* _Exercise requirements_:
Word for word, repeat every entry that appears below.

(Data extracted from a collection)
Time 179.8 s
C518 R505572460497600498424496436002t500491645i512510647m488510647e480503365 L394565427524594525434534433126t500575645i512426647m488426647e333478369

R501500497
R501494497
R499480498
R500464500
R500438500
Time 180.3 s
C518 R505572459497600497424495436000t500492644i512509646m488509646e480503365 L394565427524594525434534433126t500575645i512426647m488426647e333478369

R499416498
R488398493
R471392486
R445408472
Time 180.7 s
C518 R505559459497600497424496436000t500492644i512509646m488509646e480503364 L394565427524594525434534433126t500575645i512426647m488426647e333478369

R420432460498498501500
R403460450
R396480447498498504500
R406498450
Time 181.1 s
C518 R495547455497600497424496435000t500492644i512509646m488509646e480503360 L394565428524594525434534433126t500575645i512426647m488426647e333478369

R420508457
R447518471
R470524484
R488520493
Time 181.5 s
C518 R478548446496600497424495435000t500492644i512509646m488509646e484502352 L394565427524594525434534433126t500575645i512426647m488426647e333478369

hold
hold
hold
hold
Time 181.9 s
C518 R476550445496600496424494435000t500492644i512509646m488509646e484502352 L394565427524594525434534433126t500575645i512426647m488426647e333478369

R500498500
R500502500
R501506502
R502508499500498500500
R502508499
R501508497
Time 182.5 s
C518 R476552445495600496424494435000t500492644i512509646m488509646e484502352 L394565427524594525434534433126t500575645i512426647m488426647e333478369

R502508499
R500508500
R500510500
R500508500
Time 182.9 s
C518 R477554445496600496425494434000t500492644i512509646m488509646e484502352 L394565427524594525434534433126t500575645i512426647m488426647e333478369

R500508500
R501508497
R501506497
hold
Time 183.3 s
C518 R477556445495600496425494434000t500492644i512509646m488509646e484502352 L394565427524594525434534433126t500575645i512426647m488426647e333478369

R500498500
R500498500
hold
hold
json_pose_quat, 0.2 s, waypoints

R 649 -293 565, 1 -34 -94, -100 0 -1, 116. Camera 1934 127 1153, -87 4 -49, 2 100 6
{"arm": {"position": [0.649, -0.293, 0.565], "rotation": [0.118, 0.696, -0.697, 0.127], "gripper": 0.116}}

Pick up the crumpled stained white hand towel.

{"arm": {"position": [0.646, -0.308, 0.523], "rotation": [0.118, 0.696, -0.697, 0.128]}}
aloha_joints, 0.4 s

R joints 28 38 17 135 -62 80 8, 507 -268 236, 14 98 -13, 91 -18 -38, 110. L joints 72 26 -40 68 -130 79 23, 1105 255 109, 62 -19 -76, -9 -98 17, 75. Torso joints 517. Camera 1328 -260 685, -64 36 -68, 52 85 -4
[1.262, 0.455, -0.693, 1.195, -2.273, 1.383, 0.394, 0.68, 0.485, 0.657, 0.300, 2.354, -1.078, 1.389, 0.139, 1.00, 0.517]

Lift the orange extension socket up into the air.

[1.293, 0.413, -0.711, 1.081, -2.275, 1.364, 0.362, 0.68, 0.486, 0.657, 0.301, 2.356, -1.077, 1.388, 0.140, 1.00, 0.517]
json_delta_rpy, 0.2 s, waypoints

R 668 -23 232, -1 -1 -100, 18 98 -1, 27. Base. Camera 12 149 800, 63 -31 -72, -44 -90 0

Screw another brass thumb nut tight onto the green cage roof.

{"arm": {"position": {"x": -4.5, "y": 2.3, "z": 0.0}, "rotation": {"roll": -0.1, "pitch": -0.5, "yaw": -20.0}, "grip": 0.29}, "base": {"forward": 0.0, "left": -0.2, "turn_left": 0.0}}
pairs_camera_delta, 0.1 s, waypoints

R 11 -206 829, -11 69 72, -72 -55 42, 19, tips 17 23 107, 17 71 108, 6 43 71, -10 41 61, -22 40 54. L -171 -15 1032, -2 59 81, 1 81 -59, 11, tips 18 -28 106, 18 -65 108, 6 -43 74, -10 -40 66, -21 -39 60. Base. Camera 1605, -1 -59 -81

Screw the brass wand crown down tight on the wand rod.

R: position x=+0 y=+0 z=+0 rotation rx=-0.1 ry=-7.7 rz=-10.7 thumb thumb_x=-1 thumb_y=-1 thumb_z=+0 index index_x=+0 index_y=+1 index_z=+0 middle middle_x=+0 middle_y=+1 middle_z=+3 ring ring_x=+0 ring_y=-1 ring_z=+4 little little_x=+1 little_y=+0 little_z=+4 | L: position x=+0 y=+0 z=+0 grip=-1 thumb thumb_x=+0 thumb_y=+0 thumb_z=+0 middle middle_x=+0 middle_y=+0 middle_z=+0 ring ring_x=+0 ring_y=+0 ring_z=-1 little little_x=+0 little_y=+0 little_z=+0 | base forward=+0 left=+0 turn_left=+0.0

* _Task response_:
Time 179.8 s
C518 R505572460497600498424496436002t500491645i512510647m488510647e480503365 L394565427524594525434534433126t500575645i512426647m488426647e333478369

R501500497
R501494497
R499480498
R500464500
R500438500
Time 180.3 s
C518 R505572459497600497424495436000t500492644i512509646m488509646e480503365 L394565427524594525434534433126t500575645i512426647m488426647e333478369

R499416498
R488398493
R471392486
R445408472
Time 180.7 s
C518 R505559459497600497424496436000t500492644i512509646m488509646e480503364 L394565427524594525434534433126t500575645i512426647m488426647e333478369

R420432460498498501500
R403460450
R396480447498498504500
R406498450
Time 181.1 s
C518 R495547455497600497424496435000t500492644i512509646m488509646e480503360 L394565428524594525434534433126t500575645i512426647m488426647e333478369

R420508457
R447518471
R470524484
R488520493
Time 181.5 s
C518 R478548446496600497424495435000t500492644i512509646m488509646e484502352 L394565427524594525434534433126t500575645i512426647m488426647e333478369

hold
hold
hold
hold
Time 181.9 s
C518 R476550445496600496424494435000t500492644i512509646m488509646e484502352 L394565427524594525434534433126t500575645i512426647m488426647e333478369

R500498500
R500502500
R501506502
R502508499500498500500
R502508499
R501508497
Time 182.5 s
C518 R476552445495600496424494435000t500492644i512509646m488509646e484502352 L394565427524594525434534433126t500575645i512426647m488426647e333478369

R502508499
R500508500
R500510500
R500508500
Time 182.9 s
C518 R477554445496600496425494434000t500492644i512509646m488509646e484502352 L394565427524594525434534433126t500575645i512426647m488426647e333478369

R500508500
R501508497
R501506497
hold
Time 183.3 s
C518 R477556445495600496425494434000t500492644i512509646m488509646e484502352 L394565427524594525434534433126t500575645i512426647m488426647e333478369

R500498500
R500498500
hold
hold
json_pose_quat, 0.2 s, waypoints

R 649 -293 565, 1 -34 -94, -100 0 -1, 116. Camera 1934 127 1153, -87 4 -49, 2 100 6
{"arm": {"position": [0.649, -0.293, 0.565], "rotation": [0.118, 0.696, -0.697, 0.127], "gripper": 0.116}}

Pick up the crumpled stained white hand towel.

{"arm": {"position": [0.646, -0.308, 0.523], "rotation": [0.118, 0.696, -0.697, 0.128]}}
aloha_joints, 0.4 s

R joints 28 38 17 135 -62 80 8, 507 -268 236, 14 98 -13, 91 -18 -38, 110. L joints 72 26 -40 68 -130 79 23, 1105 255 109, 62 -19 -76, -9 -98 17, 75. Torso joints 517. Camera 1328 -260 685, -64 36 -68, 52 85 -4
[1.262, 0.455, -0.693, 1.195, -2.273, 1.383, 0.394, 0.68, 0.485, 0.657, 0.300, 2.354, -1.078, 1.389, 0.139, 1.00, 0.517]

Lift the orange extension socket up into the air.

[1.293, 0.413, -0.711, 1.081, -2.275, 1.364, 0.362, 0.68, 0.486, 0.657, 0.301, 2.356, -1.077, 1.388, 0.140, 1.00, 0.517]
json_delta_rpy, 0.2 s, waypoints

R 668 -23 232, -1 -1 -100, 18 98 -1, 27. Base. Camera 12 149 800, 63 -31 -72, -44 -90 0

Screw another brass thumb nut tight onto the green cage roof.

{"arm": {"position": {"x": -4.5, "y": 2.3, "z": 0.0}, "rotation": {"roll": -0.1, "pitch": -0.5, "yaw": -20.0}, "grip": 0.29}, "base": {"forward": 0.0, "left": -0.2, "turn_left": 0.0}}
pairs_camera_delta, 0.1 s, waypoints

R 11 -206 829, -11 69 72, -72 -55 42, 19, tips 17 23 107, 17 71 108, 6 43 71, -10 41 61, -22 40 54. L -171 -15 1032, -2 59 81, 1 81 -59, 11, tips 18 -28 106, 18 -65 108, 6 -43 74, -10 -40 66, -21 -39 60. Base. Camera 1605, -1 -59 -81

Screw the brass wand crown down tight on the wand rod.

R: position x=+0 y=+0 z=+0 rotation rx=-0.1 ry=-7.7 rz=-10.7 thumb thumb_x=-1 thumb_y=-1 thumb_z=+0 index index_x=+0 index_y=+1 index_z=+0 middle middle_x=+0 middle_y=+1 middle_z=+3 ring ring_x=+0 ring_y=-1 ring_z=+4 little little_x=+1 little_y=+0 little_z=+4 | L: position x=+0 y=+0 z=+0 grip=-1 thumb thumb_x=+0 thumb_y=+0 thumb_z=+0 middle middle_x=+0 middle_y=+0 middle_z=+0 ring ring_x=+0 ring_y=+0 ring_z=-1 little little_x=+0 little_y=+0 little_z=+0 | base forward=+0 left=+0 turn_left=+0.0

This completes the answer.